Aiden grumbled about his team captain demotion, but the results proved the wisdom of that change, with us leading by three points.

I took her arm. “It’s not like this is forever. You can visit, andI’ll be back in Atlanta. Besides, you could rent that storefront from Aiden and move here.”

Emma pursed her lips. “He already rented it. For a hobby train shop, I think.”

I rolled my eyes. “He made that up. It’s Aiden’s way of saying he wants a tenant he won’t hit on.”

“Oh, that explains so much. He has the maturity of a twelve-year-old, doesn’t he?” Her face twisted. “No, twelve-year-olds don’t deserve that. Look. He’s up.” She tapped my thigh.

Cheers erupted as Shane strode from the dugout, and I joined in.

I laughed when he showed me the team shirt: white and gold with a neon brown treasure chest on the front. The color scheme was painful enough to give me a toothache, but the gold cartoon dancing coins gave it an extra touch. Aiden lost the team captain’s position a few minutes later.

Seeing the raglan shirt on him now, with the sleeves tight on his arms, and the fabric stretched across Shane’s chest, I wasn’t laughing. The spring weather brought easy sunshine and a soft breeze. It picked up Shane’s hair, and I pictured my fingers playing with it.

The pitcher threw, and Shane swung.

CRACK!

My hands waved about, as if outside of my control. “Gogogogogogo.” I beat my chest, willing my heart to slow down.

The crowd cheered with me as he rounded first and second, bringing Jack home, before a final sprint into third.

I started breathing once more. “He’s amazing, isn’t he?”

Emma’s lips twisted into a sly expression. “How’s your newfound love for baseball?”

“He’s played since childhood.” I ignored the deliberate innuendo. “Throughout high school, and then some recreational leagues while still in the Marines.”

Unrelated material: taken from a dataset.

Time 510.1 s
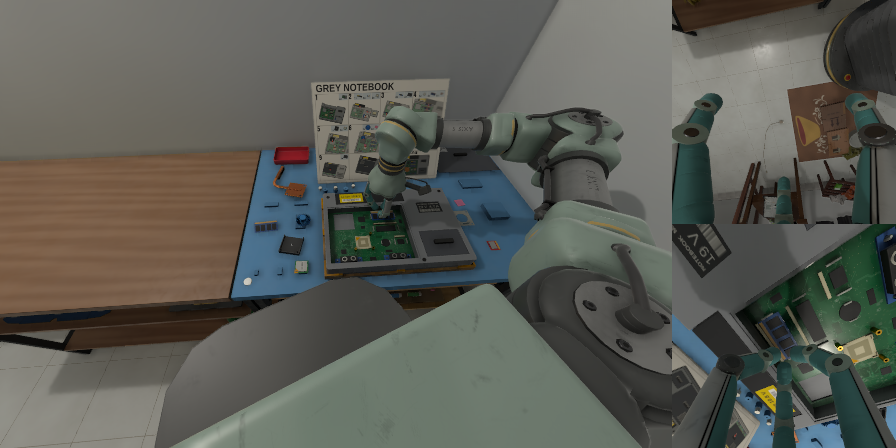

For all of Aiden’s good-natured complaining, Shane taking over as team captain was serendipity. He was abetter player and instituted more drills and practice sessions. “I’m making changes, starting now, because I’m not playing on the losing side,” he had said.

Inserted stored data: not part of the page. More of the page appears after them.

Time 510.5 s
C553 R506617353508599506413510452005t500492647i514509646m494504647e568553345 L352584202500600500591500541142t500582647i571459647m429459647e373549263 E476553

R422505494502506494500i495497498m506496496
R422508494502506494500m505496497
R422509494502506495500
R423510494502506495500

“Uh-huh. So what happens next between you two? Is it permanent, or are you still in the strangest marriage I’ve ever heard of?”

“It’s….” I struggled with the correct words.

“Complicated?”

Shane’s confession, his straightforward explanation, and the vulnerability he showed shook me. Shane overwhelmed me with information and with his presence. He walked into my bedroom as I was preparing for an annulment and shared everything. In the end, he suggested we continue, letting our relationship develop without plans or expectations, and I agreed, leaving us in the same place we were before.

A relationship where every step was out of order, and I wanted him more every day.

“We decided not to get an annulment for now.”